Multiplicative Weights Update with Constant Step-Size in Congestion Games: Convergence, Limit Cycles and Chaos

  • Gerasimos Palaiopanos
  • Ioannis Panageas
  • Georgios Piliouras

The Multiplicative Weights Update (MWU) method is a ubiquitous meta-algorithm that works as follows: A distribution is maintained on a certain set, and at each step the probability assigned to action $\gamma$ is multiplied by $(1 -\epsilon C(\gamma))>0$ where $C(\gamma)$ is the ``cost" of action $\gamma$ and then rescaled to ensure that the new values form a distribution. We analyze MWU in congestion games where agents use \textit{arbitrary admissible constants} as learning rates $\epsilon$ and prove convergence to \textit{exact Nash equilibria}. Interestingly, this convergence result does not carry over to the nearly homologous MWU variant where at each step the probability assigned to action $\gamma$ is multiplied by $(1 -\epsilon)^{C(\gamma)}$ even for the simplest case of two-agent, two-strategy load balancing games, where such dynamics can provably lead to limit cycles or even chaotic behavior.
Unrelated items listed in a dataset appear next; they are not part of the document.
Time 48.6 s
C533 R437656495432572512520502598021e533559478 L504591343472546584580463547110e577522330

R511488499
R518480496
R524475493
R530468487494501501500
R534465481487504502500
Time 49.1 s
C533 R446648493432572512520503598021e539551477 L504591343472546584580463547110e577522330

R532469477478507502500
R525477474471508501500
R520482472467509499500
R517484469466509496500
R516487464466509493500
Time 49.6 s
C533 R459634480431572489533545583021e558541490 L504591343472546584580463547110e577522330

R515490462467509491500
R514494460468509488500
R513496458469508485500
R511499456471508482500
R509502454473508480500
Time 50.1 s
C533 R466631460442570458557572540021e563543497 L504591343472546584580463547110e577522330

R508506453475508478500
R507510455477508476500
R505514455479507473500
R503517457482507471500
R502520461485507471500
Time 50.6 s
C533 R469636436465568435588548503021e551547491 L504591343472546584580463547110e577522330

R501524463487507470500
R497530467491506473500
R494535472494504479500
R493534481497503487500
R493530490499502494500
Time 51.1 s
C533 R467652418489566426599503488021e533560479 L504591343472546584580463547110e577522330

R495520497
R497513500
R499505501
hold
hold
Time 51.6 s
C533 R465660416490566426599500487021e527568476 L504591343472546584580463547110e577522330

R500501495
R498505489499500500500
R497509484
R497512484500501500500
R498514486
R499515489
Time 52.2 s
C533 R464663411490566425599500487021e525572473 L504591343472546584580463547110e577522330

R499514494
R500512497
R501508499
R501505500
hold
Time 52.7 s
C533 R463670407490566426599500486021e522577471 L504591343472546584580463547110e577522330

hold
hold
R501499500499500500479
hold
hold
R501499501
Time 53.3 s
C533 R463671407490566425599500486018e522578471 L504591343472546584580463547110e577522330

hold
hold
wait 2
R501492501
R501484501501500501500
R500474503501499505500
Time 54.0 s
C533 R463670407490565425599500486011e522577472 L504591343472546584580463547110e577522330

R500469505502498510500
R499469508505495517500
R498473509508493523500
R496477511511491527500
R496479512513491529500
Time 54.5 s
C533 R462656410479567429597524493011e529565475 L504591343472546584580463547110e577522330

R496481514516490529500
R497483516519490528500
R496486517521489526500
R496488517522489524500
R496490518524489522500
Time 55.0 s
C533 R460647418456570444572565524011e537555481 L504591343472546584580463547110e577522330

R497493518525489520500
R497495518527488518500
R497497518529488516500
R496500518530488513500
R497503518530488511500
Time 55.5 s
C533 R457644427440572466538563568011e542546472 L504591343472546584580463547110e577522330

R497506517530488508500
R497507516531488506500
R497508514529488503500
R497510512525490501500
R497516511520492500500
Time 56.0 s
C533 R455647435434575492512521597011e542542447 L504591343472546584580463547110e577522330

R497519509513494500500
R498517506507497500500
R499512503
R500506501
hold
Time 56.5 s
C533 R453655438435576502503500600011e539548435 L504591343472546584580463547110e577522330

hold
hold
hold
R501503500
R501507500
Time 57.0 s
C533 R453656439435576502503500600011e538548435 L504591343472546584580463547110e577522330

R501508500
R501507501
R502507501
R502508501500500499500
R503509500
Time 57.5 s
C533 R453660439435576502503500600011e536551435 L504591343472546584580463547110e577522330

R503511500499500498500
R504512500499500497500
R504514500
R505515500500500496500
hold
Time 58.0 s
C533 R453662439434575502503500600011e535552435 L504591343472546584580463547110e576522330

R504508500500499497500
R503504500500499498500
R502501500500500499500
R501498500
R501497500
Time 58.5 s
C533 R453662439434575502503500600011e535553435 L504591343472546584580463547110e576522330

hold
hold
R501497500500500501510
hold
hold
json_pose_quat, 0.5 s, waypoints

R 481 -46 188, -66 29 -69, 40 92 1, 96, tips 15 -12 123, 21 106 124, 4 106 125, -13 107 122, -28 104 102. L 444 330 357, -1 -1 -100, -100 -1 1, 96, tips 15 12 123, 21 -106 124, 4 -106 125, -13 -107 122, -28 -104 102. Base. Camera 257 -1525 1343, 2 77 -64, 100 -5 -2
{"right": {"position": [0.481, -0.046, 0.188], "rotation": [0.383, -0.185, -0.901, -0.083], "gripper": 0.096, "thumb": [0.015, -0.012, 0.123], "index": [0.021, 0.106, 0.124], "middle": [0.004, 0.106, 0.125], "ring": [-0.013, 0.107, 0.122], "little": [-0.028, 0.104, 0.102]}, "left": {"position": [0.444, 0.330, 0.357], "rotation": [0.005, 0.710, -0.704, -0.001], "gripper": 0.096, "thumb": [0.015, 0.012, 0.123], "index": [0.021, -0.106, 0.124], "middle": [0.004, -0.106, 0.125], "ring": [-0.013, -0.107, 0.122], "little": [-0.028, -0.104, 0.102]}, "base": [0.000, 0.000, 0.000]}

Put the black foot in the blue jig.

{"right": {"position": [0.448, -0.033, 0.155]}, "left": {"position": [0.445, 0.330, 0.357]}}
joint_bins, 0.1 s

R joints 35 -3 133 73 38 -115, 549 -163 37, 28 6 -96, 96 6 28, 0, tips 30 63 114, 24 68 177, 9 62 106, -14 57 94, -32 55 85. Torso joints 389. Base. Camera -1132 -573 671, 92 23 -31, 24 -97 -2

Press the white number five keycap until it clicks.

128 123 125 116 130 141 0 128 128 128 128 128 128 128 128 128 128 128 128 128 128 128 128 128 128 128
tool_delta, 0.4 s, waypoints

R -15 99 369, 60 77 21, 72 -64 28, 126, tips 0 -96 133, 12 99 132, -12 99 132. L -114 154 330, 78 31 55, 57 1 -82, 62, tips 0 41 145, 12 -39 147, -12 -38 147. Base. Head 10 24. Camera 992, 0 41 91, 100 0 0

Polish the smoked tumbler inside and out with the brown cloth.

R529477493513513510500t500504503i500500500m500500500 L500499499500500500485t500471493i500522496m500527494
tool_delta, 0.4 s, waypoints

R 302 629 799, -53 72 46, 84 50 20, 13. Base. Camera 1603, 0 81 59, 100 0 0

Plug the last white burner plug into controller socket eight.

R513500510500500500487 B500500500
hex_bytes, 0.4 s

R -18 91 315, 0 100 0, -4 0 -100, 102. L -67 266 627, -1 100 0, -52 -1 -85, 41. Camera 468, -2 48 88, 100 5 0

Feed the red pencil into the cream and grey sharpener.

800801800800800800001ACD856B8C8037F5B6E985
SODA Conference 2016 Conference Paper

Evolutionary Dynamics in Finite Populations Mix Rapidly

  • Ioannis Panageas
  • Piyush Srivastava 0001
  • Nisheeth K. Vishnoi

In this paper we prove that the mixing time of a broad class of evolutionary dynamics in finite, unstructured populations is roughly logarithmic in the size of the state space. An important special case of such a stochastic process is the Wright-Fisher model from evolutionary biology (with selection and mutation) on a population of size N over m genotypes. Our main result implies that the mixing time of this process is O (log N ) for all mutation rates and fitness landscapes, and solves the main open problem from [4]. In particular, it significantly extends the main result in [18] who proved this for m = 2. Biologically, such models have been used to study the evolution of viral populations with applications to drug design strategies countering them. Here the time it takes for the population to reach a steady state is important both for the estimation of the steady-state structure of the population as well in the modeling of the treatment strength and duration. Our result, that such populations exhibit rapid mixing, makes both of these approaches sound. Technically, we make a novel connection between Markov chains arising in evolutionary dynamics and dynamical systems on the probability simplex. This allows us to use the local and global stability properties of the fixed points of such dynamical systems to construct a contractive coupling in a fairly general setting. We expect that our mixing time result would be useful beyond the evolutionary biology setting, and the techniques used here would find applications in bounding the mixing times of Markov chains which have a natural underlying dynamical system.

IROS Conference 2013 Conference Paper

Support-theoretic subgraph preconditioners for large-scale SLAM

  • Yong-Dian Jian
  • Doru Balcan
  • Ioannis Panageas
  • Prasad Tetali
  • Frank Dellaert

Efficiently solving large-scale sparse linear systems is important for robot mapping and navigation. Recently, the subgraph-preconditioned conjugate gradient method has been proposed to combine the advantages of two reigning paradigms, direct and iterative methods, to improve the efficiency of the solver. Yet the question of how to pick a good subgraph is still an open problem. In this paper, we propose a new metric to measure the quality of a spanning tree preconditioner based on support theory. We use this metric to develop an algorithm to find good subgraph preconditioners and apply them to solve the SLAM problem. The results show that although the proposed algorithm is not fast enough, the new metric is effective and resulting subgraph preconditioners significantly improve the efficiency of the state-of-the-art solver.